There’s a similar tool for OP-XY. Even though it was just released recently, I can’t live without it anymore. It’s awesome.

Similar to Tonverk, the OP-XY also suffers from absolute paths to folders and samples and doesn’t tell you which samples are missing or broken.

The OP-XY tool doesn’t just fix broken assignments automatically—it also bundles all the elements of a project into a handy zip file and provides some interesting statistics, such as the memory requirements of projects, which presets are used in which projects, which samples used the most and much more.

Check it out. I think it could be a great blue print for your own project.

https://opxy.app/

You’re describing exactly the line I’ve drawn, and honestly better than I did. Reliably auditing which samples are in use isn’t possible from the outside (unsaved presets, LFO-swept sample ranges, all of it), so the app doesn’t pretend to. That’s why the duplicate handling never deletes from the card: files move to a quarantine folder on the Mac, checksum-verified, so if a project turns out to miss something, putting it back is trivial.

The move-samples-and-update-paths idea is a good one. It would mean rewriting paths inside preset files, which is the one place I’d tread very carefully since that format isn’t mine. If it ever happens it would be strictly opt-in and behind a verified backup.

Thanks for the Elkherd pointer, I didn’t know about the Elektron support angle. And yes, that’s the plan: I already have a working prototype of the scanner, health check and verified backup running against my own card, so I’m building the tool I need first and we’ll see who else finds it useful.

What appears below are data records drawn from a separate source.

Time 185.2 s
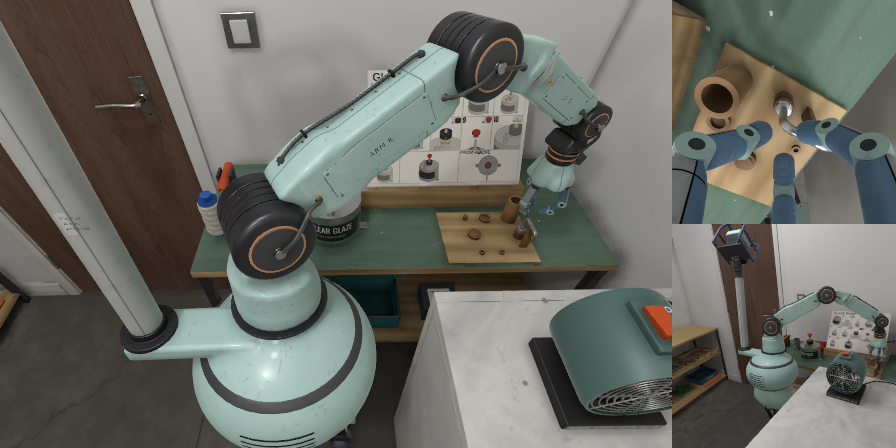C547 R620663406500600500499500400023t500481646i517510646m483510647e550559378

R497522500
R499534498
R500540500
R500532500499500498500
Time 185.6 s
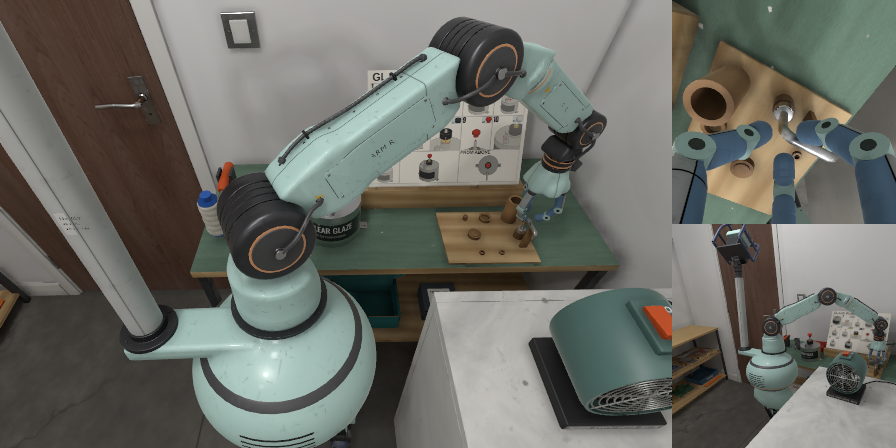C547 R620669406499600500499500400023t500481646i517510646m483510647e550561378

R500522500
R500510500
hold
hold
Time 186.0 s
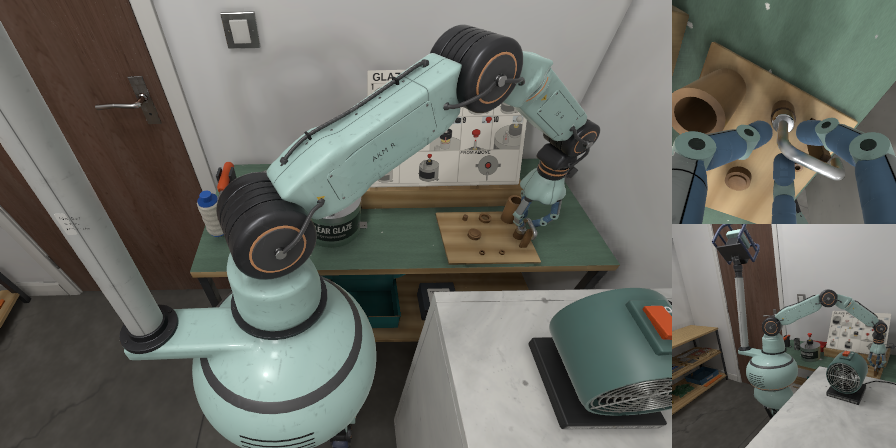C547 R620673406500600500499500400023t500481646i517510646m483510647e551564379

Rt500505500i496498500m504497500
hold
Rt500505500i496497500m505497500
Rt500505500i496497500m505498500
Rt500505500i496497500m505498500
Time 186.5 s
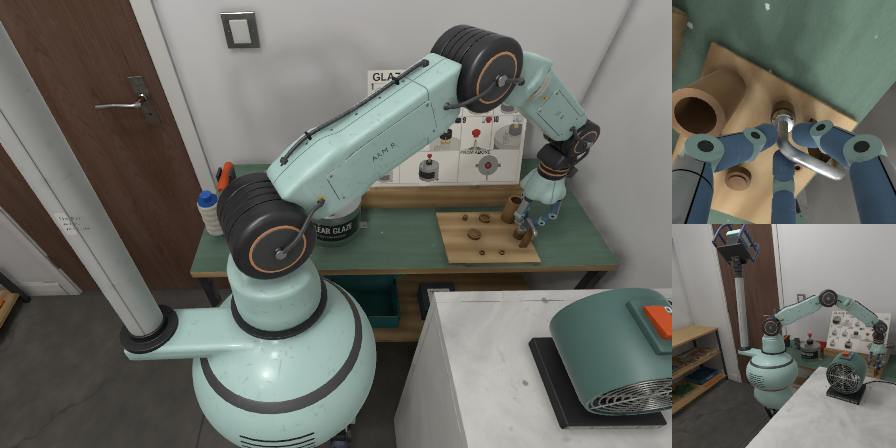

That one is already on the list, and you’re right that it doesn’t need to write anything. Presets store their sample references as plain absolute paths, so the health check can read those and flag references that point at nothing. The honest caveat: it can only check what’s actually saved to the card, so it will report the breakages it can prove and stay quiet about what it can’t see, rather than pretending to be a complete audit.

Thanks, I didn’t know opxy.app, and the parallels are striking. Same disease, different sampler: absolute paths and samples going missing in silence. The read-only indexing approach is very close to what I’m building, and it helps that the OP-XY community has open format documentation to lean on. Where I’ll stay more careful is anything that fixes files automatically, since that means writing into preset formats that aren’t mine. If that ever comes it will be opt-in and behind a verified backup. Studying it properly, good pointer.